The Governor of Perm was a Little Russian; he was not hard upon the exiles and behaved reasonably in other respects. Like a mole which adds grain to grain in some underground repository, so he kept putting by a trifle for a rainy day, without anyone being the wiser.

§6

From some dim idea of keeping a check over us, he ordered that all the exiles residing at Perm should report themselves at his house, at ten every Saturday morning. He came in smoking his pipe and ascertained, by means of a list which he carried, whether all were present; if anyone was missing, he sent to enquire the reason; he hardly ever spoke to anyone before dismissing us. Thus I made the acquaintance in his drawing-room of all the Poles whom he had told me I was to avoid.

The day after I reached Perm, my keeper departed, and I was at liberty for the first time since my arrest—at liberty, in a little town on the Siberian frontier, with no experience of life and no comprehension of the sphere in which I was now forced to live.
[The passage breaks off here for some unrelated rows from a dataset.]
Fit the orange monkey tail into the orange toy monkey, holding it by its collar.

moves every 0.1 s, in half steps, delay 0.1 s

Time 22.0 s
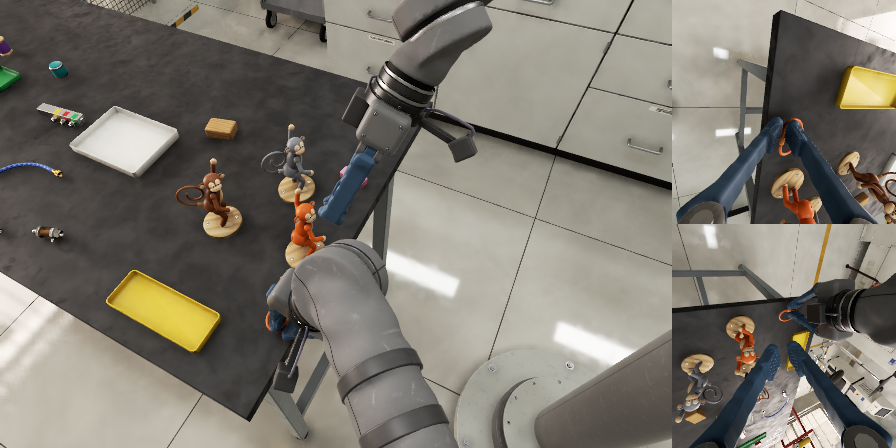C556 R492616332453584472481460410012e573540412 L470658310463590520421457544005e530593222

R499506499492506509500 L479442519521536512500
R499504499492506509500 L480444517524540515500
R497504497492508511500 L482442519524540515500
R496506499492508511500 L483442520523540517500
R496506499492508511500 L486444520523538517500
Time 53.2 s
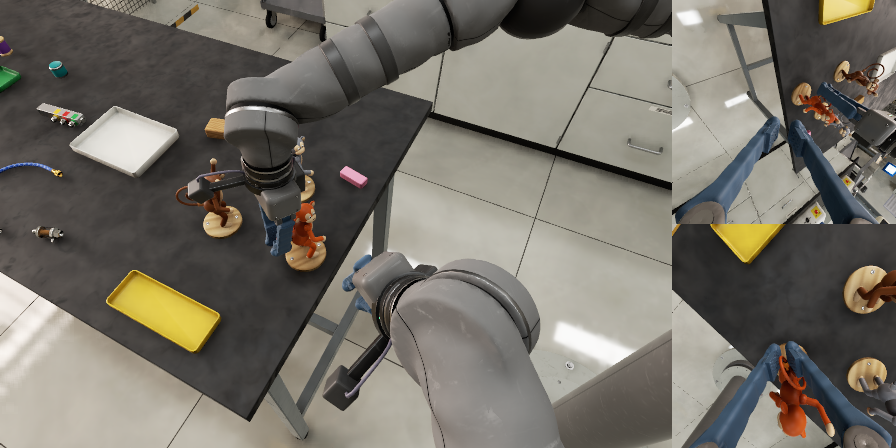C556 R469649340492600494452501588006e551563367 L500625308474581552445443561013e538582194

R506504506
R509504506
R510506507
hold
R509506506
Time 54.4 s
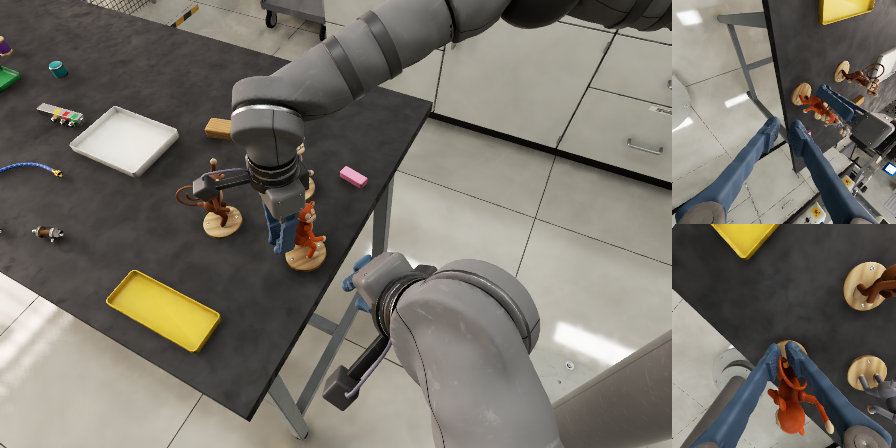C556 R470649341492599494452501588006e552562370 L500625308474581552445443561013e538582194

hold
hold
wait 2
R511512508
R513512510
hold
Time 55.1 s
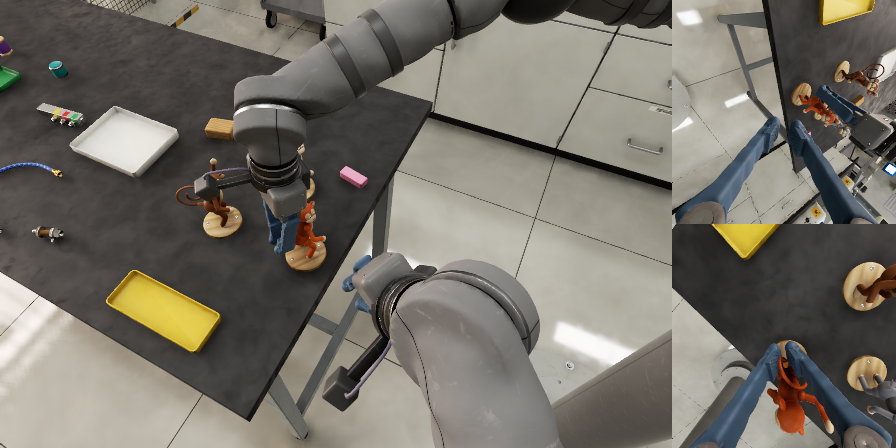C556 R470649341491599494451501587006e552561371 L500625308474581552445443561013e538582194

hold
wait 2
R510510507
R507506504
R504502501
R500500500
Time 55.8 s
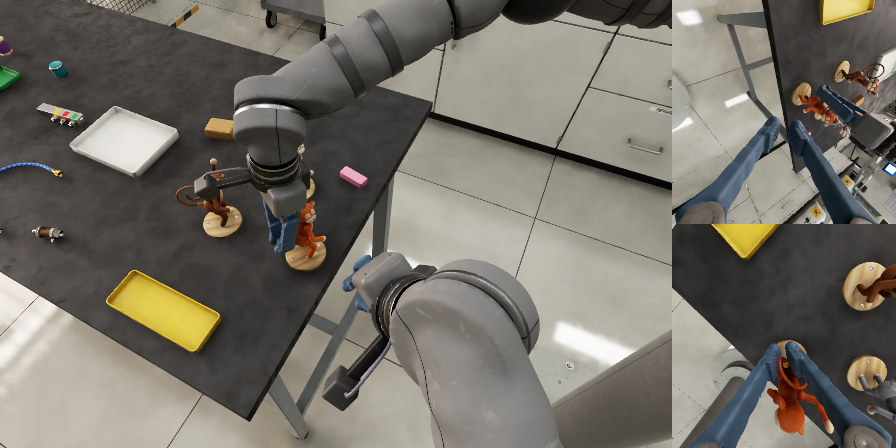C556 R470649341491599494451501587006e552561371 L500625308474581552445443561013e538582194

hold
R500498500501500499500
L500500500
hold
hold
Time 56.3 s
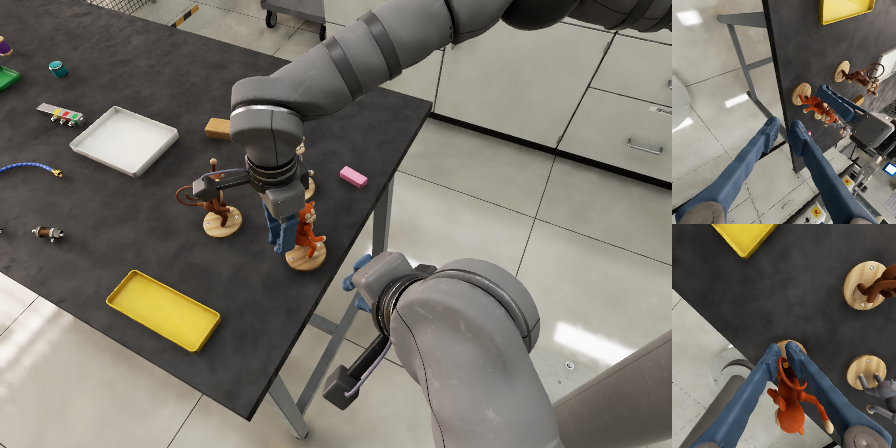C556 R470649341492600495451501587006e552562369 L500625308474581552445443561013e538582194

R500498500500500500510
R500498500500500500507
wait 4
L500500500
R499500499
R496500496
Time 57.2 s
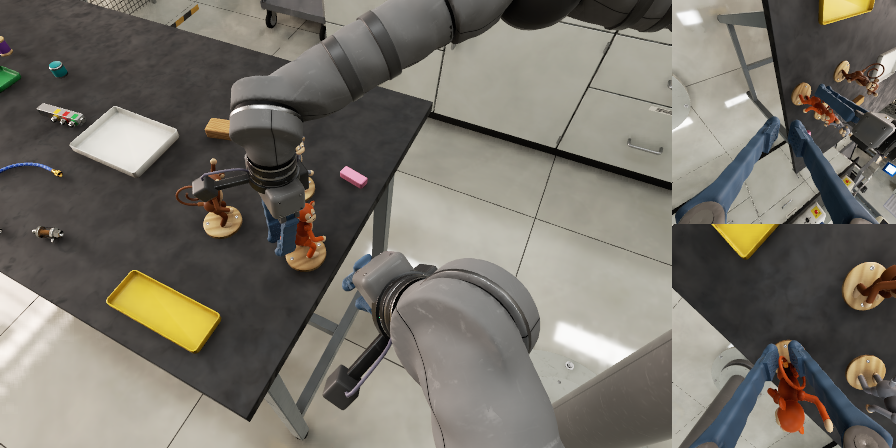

From the nursery I had passed straight to the lecture-room, and from the lecture-room to a small circle of friends, an intimate world of theories and dreams, without contact with practical life; then came prison, with its opportunities for reflexion; and contact with life was only beginning now and here, by the ridge of the Ural Mountains.

Practical life made itself felt at once: the day after my arrival I went to look for lodgings with the porter at the Governor’s office; he took me to a large one-storeyed house; and, though I explained that I wanted a small house, or, better still, part of a house, he insisted that I should go in.

The lady who owned the house made me sit on the sofa. Hearing that I came from Moscow, she asked if I had seen M. Kabrit there. I replied that I had never in my life heard a name like it.

“Come, come!” said the old lady; “I mean M. Kabrit,” and she gave his Christian name and patronymic. “You don’t say, bátyushka, that you don’t know him! He is our Vice-Governor!”

“Well, I spent nine months in prison,” I said smiling, “and perhaps that accounts for my not hearing of him.”

“It may be so. And so you want to hire the little house, bátyushka?”